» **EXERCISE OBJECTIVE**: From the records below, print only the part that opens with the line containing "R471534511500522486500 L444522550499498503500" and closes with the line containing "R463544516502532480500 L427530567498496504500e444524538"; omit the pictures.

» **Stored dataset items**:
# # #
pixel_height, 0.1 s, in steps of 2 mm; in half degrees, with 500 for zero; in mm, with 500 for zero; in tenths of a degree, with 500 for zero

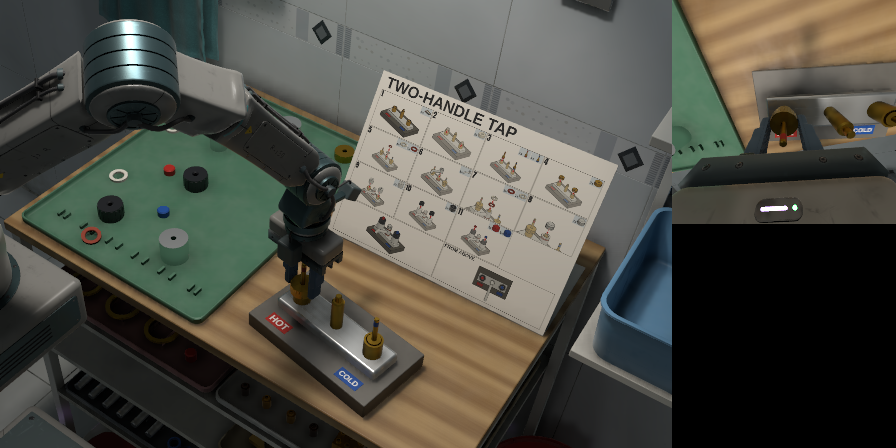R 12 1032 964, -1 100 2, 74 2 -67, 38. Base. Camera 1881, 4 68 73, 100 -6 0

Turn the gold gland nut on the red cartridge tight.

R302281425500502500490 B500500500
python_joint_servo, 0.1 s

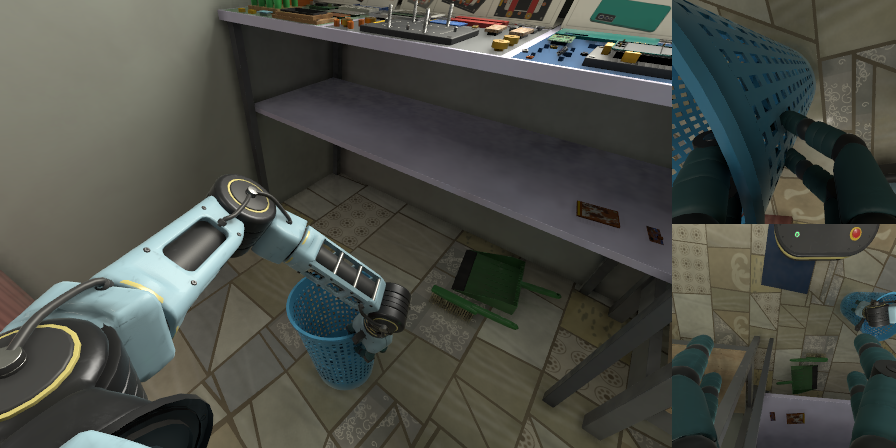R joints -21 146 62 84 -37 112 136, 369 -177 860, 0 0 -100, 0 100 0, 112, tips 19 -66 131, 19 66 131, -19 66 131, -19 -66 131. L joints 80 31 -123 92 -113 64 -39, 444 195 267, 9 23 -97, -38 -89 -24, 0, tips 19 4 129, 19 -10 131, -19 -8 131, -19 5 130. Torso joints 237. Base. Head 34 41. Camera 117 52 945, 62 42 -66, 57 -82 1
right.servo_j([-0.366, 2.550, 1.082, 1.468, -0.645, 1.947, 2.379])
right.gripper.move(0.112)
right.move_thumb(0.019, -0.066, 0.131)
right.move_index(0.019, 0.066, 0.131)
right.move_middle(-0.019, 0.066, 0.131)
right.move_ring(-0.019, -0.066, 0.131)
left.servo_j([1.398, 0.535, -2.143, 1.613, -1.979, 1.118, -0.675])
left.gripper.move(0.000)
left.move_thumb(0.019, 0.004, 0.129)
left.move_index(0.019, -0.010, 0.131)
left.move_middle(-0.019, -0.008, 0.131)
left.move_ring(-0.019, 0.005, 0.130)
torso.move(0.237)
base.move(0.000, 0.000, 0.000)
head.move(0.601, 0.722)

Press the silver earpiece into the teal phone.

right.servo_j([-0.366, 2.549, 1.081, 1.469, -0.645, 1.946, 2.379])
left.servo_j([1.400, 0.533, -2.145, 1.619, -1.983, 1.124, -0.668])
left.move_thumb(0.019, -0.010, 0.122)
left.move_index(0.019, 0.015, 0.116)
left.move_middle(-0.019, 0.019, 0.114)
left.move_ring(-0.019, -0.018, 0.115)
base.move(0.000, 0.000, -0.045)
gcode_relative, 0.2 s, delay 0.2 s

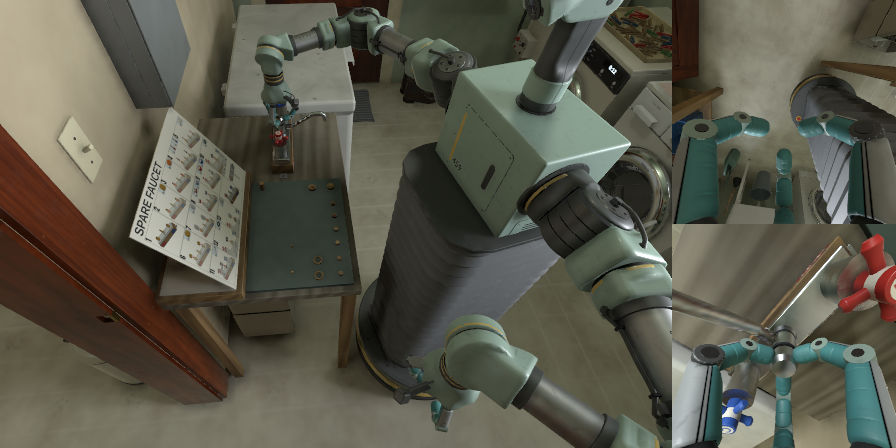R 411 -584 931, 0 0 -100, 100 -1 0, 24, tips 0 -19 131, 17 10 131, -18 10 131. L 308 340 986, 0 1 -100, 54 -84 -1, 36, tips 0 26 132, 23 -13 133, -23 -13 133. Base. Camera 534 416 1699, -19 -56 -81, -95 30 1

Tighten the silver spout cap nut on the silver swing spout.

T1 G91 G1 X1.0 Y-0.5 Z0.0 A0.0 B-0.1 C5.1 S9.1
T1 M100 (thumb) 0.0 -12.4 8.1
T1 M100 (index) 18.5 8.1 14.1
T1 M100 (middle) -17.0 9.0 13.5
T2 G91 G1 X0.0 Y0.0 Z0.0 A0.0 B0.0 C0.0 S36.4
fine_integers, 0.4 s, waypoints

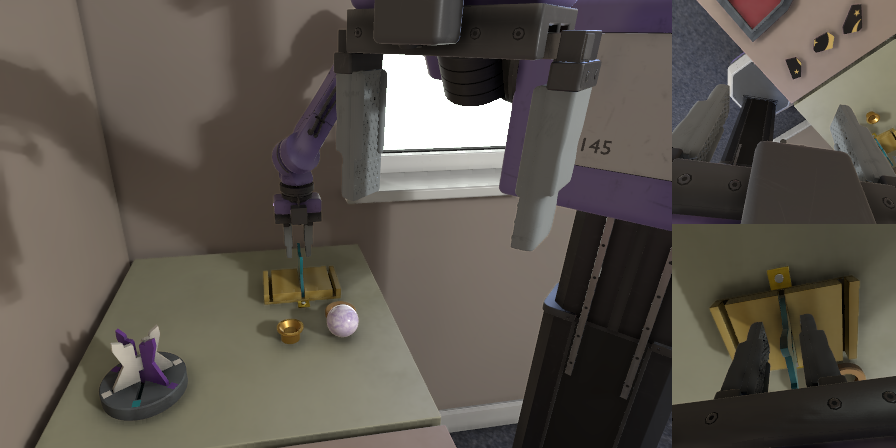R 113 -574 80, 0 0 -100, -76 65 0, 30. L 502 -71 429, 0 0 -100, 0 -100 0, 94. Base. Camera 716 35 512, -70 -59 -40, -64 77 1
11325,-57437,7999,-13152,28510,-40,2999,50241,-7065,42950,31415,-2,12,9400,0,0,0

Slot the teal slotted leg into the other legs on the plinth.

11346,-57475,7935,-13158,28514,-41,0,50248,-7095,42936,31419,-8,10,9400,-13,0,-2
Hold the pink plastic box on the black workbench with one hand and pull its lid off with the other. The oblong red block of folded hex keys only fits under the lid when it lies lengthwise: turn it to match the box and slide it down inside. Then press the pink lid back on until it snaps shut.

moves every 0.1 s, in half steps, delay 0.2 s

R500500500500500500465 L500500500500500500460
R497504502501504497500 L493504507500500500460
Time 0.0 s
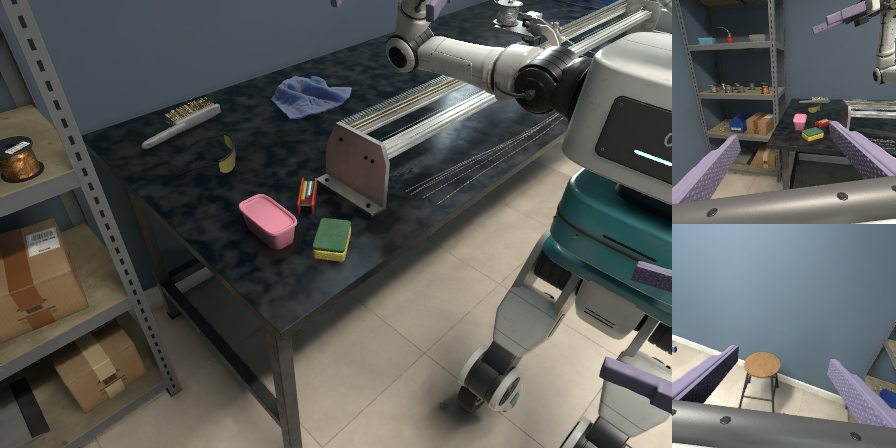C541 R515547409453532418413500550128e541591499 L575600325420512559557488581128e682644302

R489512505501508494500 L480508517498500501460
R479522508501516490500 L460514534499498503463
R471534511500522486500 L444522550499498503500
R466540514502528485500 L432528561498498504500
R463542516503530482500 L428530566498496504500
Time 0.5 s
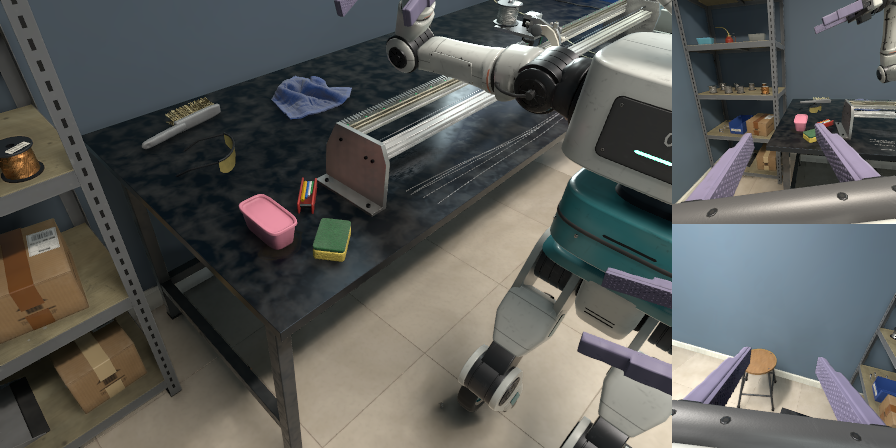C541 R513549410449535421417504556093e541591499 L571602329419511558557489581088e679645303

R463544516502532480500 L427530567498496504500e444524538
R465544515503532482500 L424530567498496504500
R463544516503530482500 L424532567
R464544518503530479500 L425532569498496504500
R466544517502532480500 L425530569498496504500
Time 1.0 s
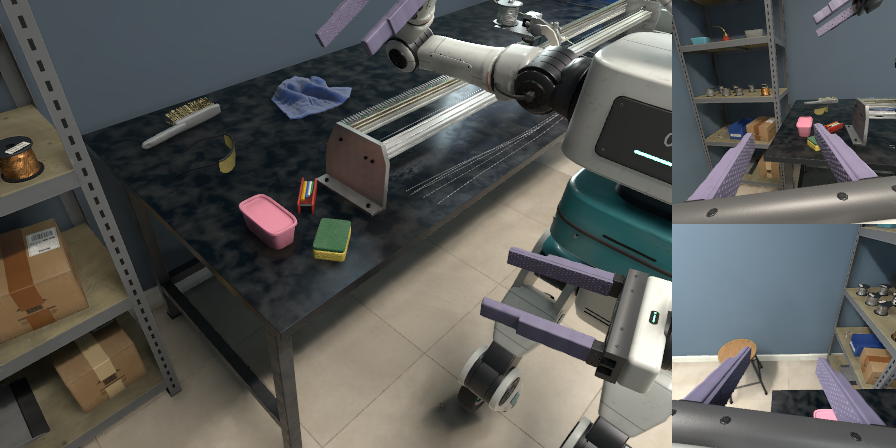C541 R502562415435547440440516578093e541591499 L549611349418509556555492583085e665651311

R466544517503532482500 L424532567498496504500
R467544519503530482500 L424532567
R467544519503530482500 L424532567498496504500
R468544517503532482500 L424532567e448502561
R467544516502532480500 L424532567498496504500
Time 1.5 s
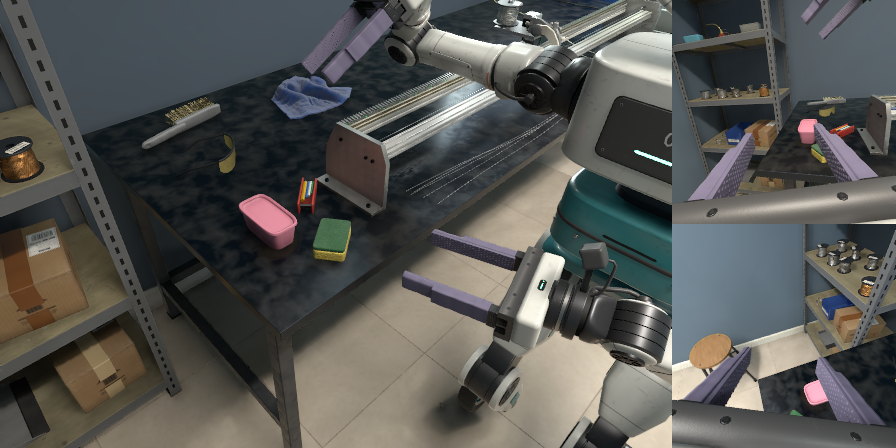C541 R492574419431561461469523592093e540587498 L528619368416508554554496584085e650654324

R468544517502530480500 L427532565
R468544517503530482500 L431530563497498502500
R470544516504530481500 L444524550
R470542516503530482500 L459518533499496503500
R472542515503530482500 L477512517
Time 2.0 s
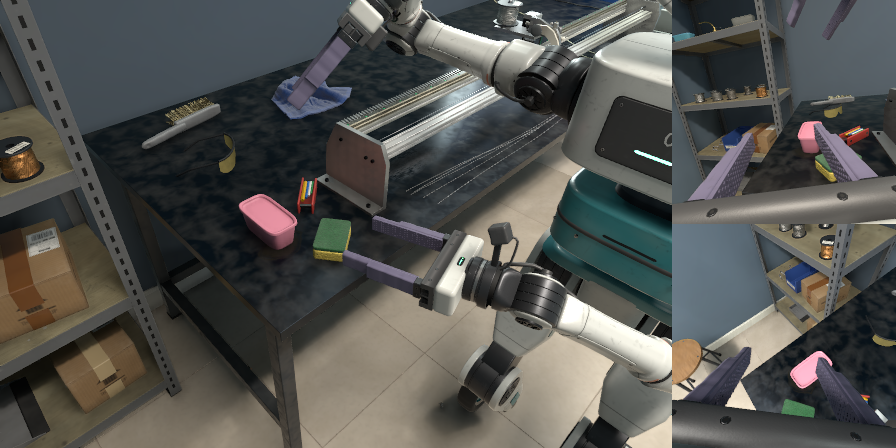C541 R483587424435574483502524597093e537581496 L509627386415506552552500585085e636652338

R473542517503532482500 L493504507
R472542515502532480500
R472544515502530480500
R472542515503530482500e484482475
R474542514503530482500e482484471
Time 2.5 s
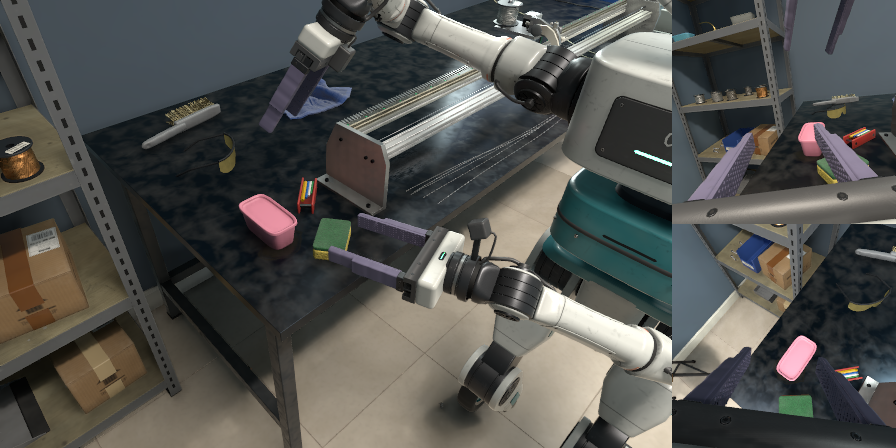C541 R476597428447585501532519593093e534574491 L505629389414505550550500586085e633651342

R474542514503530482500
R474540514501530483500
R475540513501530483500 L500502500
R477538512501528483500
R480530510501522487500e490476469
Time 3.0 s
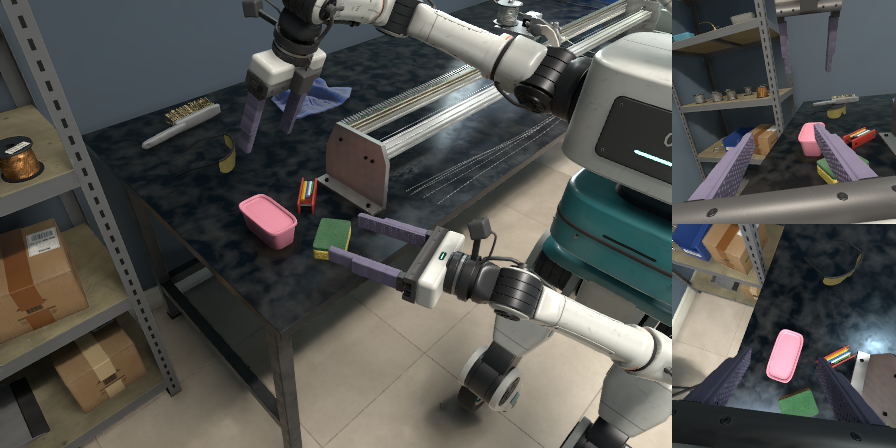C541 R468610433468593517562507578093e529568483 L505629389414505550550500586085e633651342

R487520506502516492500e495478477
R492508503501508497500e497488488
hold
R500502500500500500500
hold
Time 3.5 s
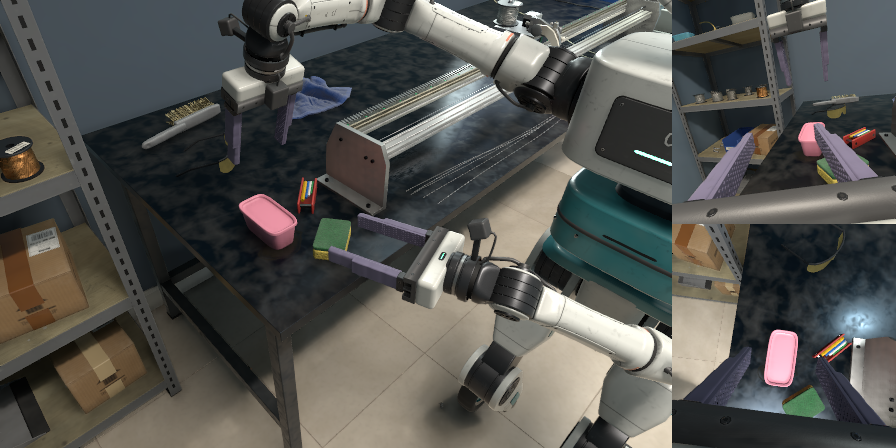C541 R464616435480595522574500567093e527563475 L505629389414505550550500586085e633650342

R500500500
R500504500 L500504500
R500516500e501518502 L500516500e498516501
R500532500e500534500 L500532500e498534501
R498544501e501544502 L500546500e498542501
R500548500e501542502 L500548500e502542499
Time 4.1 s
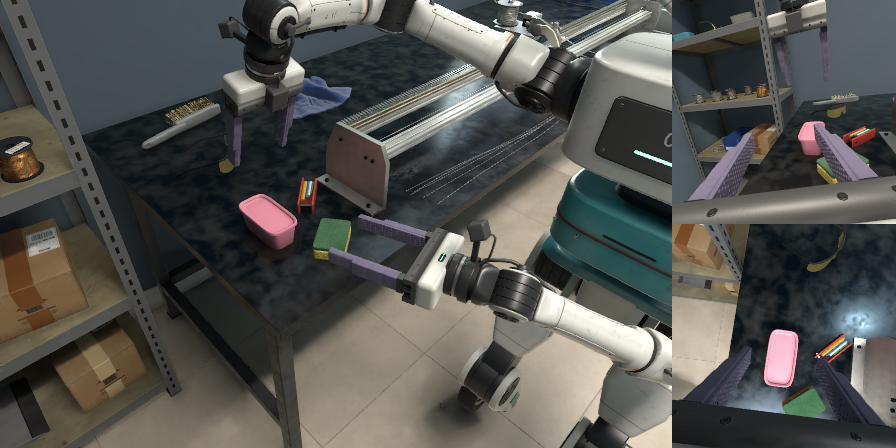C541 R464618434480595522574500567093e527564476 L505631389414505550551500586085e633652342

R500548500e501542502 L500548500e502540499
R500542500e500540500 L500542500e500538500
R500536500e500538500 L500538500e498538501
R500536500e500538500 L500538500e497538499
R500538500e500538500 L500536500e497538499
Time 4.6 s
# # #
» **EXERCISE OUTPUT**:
R471534511500522486500 L444522550499498503500
R466540514502528485500 L432528561498498504500
R463542516503530482500 L428530566498496504500
Time 0.5 s
C541 R513549410449535421417504556093e541591499 L571602329419511558557489581088e679645303

R463544516502532480500 L427530567498496504500e444524538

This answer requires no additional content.